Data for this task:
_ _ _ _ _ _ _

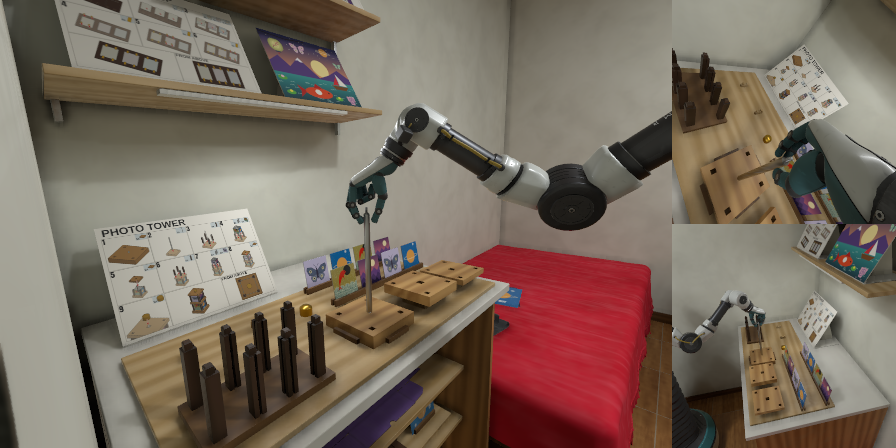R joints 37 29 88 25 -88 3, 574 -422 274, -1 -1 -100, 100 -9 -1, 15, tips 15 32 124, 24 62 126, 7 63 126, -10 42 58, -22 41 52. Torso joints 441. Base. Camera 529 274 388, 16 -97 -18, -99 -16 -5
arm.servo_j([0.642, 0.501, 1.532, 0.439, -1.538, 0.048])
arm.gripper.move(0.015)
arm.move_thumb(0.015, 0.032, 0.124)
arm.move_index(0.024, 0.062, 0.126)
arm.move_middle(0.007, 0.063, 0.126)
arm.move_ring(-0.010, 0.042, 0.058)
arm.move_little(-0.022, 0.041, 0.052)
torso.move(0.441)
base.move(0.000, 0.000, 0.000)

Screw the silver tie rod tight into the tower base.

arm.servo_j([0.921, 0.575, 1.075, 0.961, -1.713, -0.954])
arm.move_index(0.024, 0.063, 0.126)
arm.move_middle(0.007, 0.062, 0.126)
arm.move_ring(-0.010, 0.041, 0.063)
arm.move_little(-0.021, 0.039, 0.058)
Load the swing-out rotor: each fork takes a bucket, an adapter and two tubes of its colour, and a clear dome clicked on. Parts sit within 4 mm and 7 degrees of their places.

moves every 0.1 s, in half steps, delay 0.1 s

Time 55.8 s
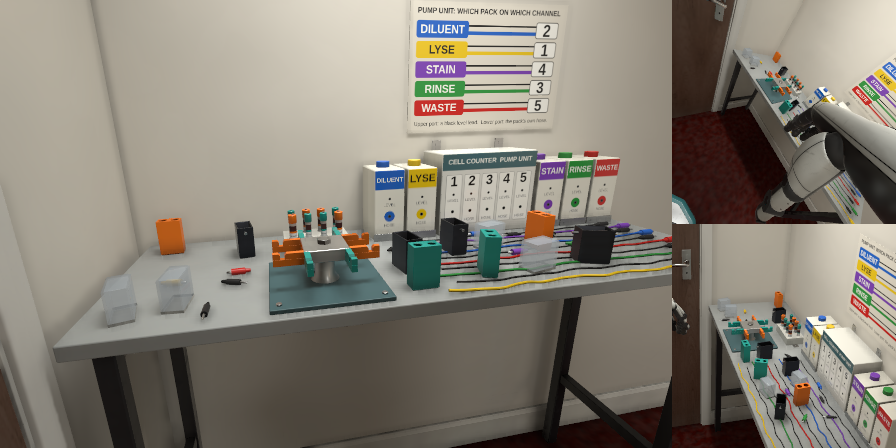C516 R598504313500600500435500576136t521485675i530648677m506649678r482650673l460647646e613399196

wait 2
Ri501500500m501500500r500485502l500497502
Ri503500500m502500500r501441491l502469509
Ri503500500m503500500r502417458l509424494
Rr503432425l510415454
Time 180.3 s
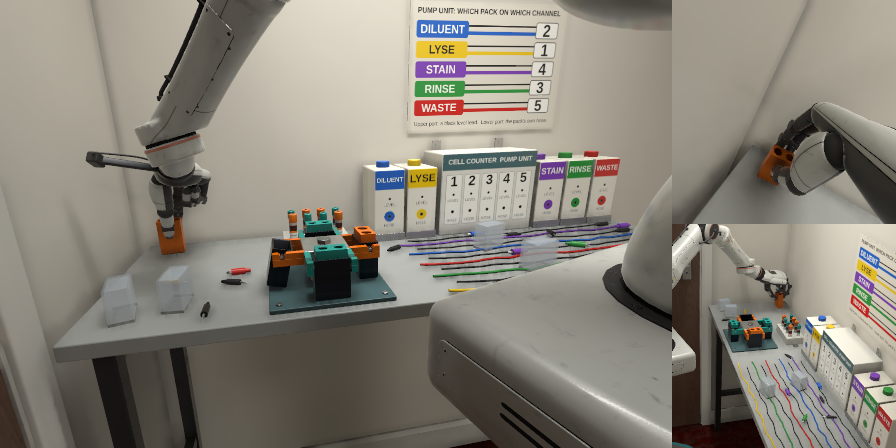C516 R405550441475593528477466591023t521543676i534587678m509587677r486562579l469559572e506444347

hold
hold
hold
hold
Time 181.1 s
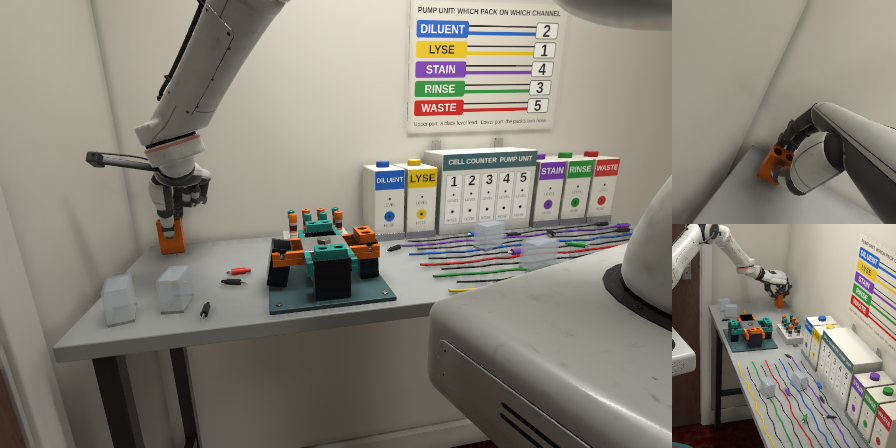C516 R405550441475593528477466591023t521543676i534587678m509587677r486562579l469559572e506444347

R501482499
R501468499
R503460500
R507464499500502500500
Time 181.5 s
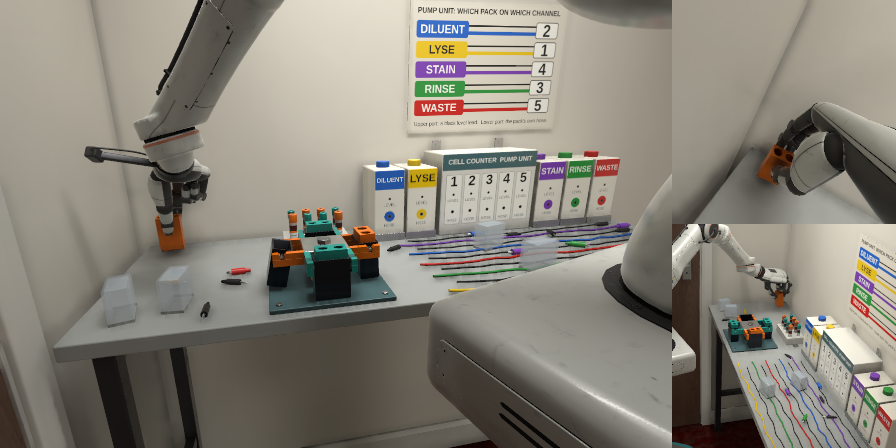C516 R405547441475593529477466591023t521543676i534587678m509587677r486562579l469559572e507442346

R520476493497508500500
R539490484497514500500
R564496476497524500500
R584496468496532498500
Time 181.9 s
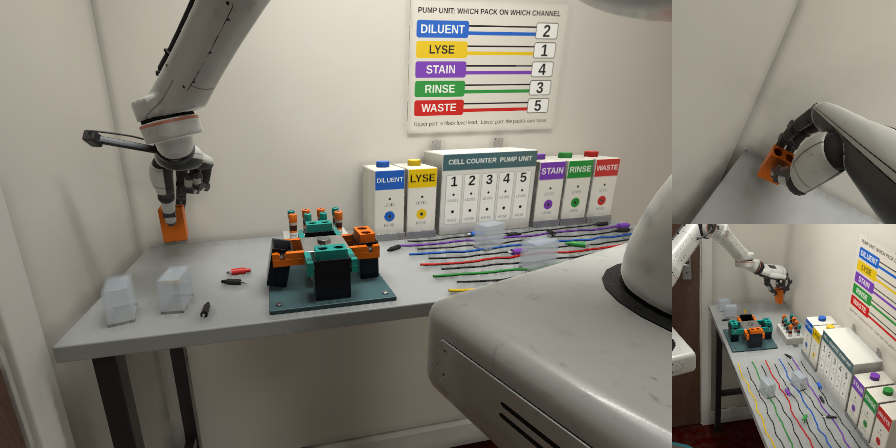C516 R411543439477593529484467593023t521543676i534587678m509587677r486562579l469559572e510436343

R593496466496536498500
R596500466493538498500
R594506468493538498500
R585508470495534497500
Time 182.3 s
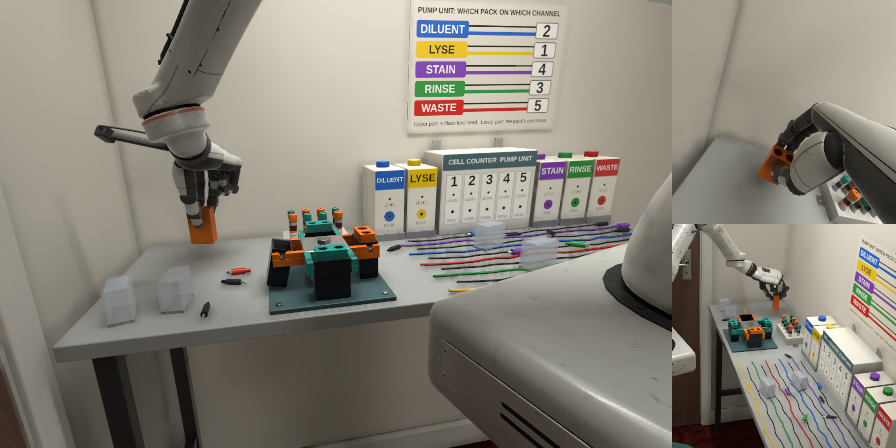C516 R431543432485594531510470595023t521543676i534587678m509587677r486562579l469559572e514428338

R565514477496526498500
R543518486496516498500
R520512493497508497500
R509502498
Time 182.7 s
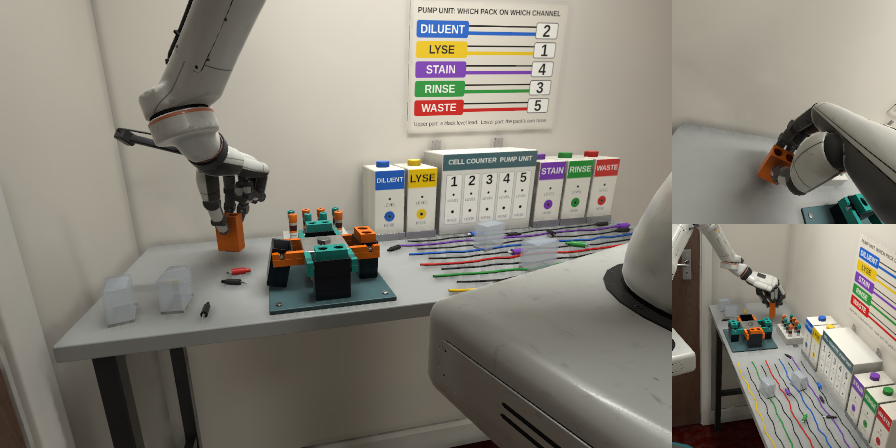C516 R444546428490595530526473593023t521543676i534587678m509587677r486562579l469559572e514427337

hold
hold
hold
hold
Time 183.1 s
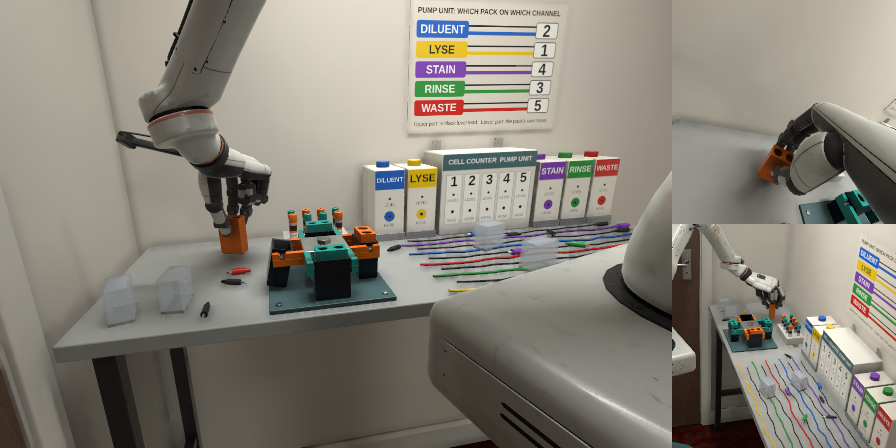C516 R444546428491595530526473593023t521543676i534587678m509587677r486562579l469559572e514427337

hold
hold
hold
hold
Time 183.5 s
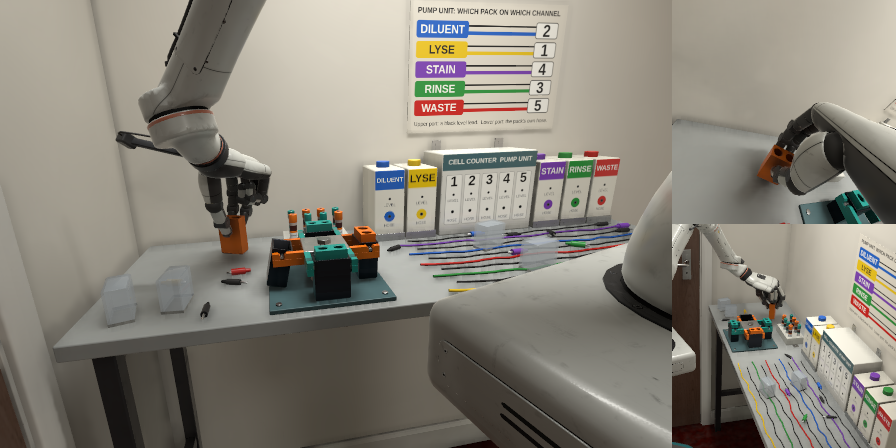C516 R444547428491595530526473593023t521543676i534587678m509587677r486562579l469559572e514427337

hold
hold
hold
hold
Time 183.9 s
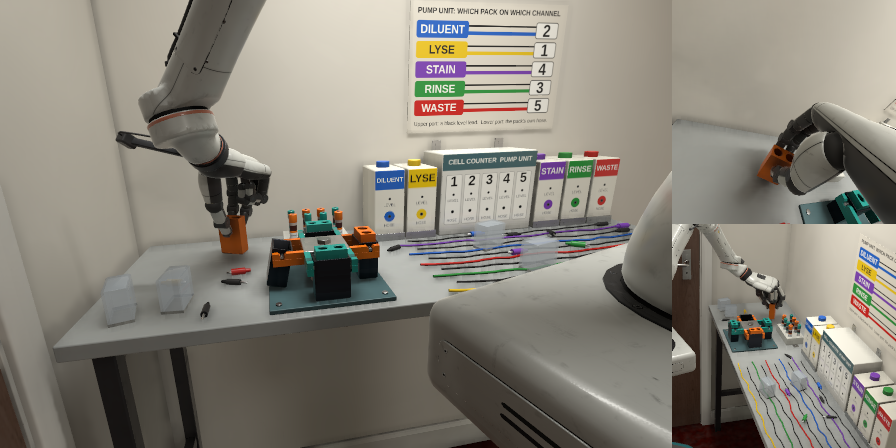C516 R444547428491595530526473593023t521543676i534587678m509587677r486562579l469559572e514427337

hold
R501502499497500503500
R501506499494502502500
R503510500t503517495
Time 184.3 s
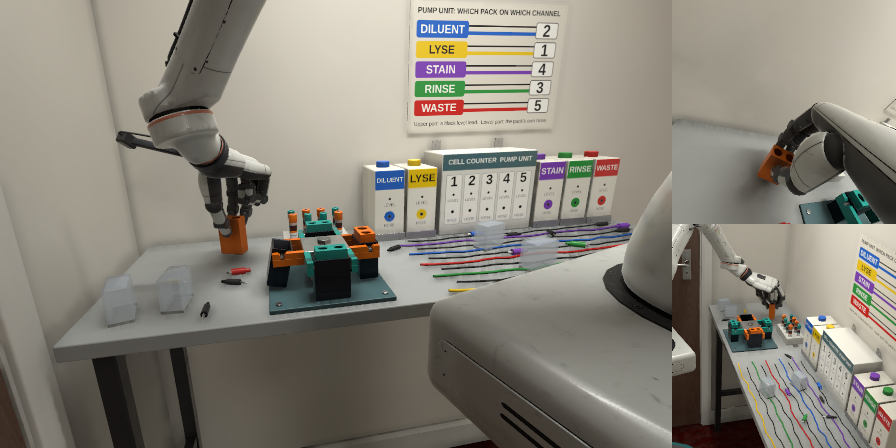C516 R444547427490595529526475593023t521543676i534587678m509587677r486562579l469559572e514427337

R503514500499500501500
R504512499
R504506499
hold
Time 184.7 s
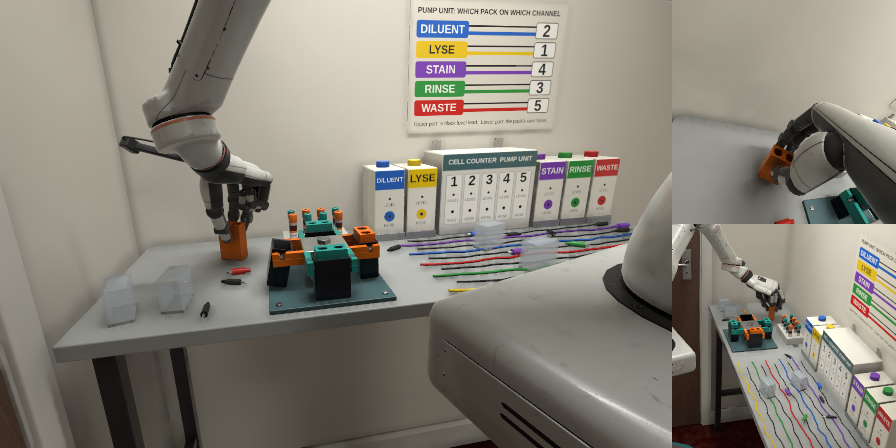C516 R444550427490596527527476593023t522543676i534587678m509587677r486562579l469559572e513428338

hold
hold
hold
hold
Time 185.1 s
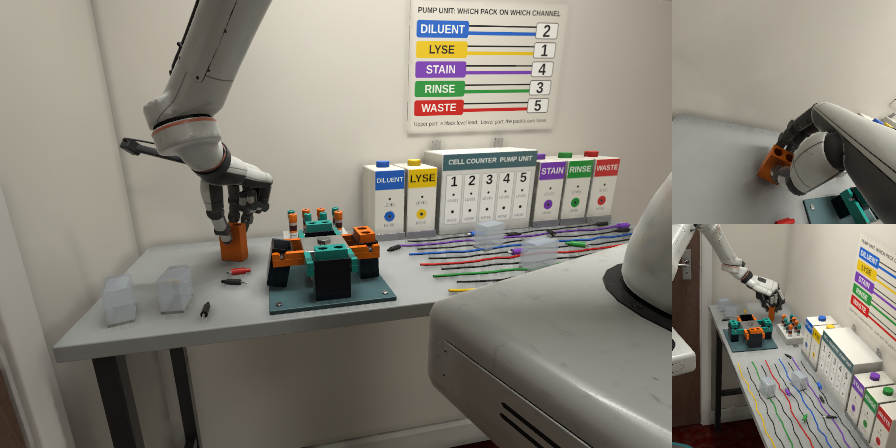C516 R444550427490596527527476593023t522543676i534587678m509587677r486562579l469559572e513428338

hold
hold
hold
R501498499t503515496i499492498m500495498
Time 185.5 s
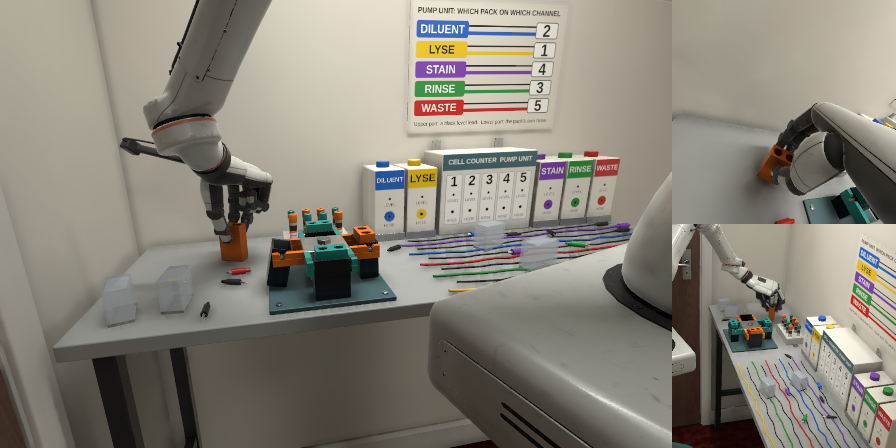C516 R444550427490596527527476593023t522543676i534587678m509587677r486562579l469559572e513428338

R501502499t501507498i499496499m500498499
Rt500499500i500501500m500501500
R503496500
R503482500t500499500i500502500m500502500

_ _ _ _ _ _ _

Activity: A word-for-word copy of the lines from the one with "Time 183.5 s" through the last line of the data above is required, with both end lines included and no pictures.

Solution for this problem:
Time 183.5 s
C516 R444547428491595530526473593023t521543676i534587678m509587677r486562579l469559572e514427337

hold
hold
hold
hold
Time 183.9 s
C516 R444547428491595530526473593023t521543676i534587678m509587677r486562579l469559572e514427337

hold
R501502499497500503500
R501506499494502502500
R503510500t503517495
Time 184.3 s
C516 R444547427490595529526475593023t521543676i534587678m509587677r486562579l469559572e514427337

R503514500499500501500
R504512499
R504506499
hold
Time 184.7 s
C516 R444550427490596527527476593023t522543676i534587678m509587677r486562579l469559572e513428338

hold
hold
hold
hold
Time 185.1 s
C516 R444550427490596527527476593023t522543676i534587678m509587677r486562579l469559572e513428338

hold
hold
hold
R501498499t503515496i499492498m500495498
Time 185.5 s
C516 R444550427490596527527476593023t522543676i534587678m509587677r486562579l469559572e513428338

R501502499t501507498i499496499m500498499
Rt500499500i500501500m500501500
R503496500
R503482500t500499500i500502500m500502500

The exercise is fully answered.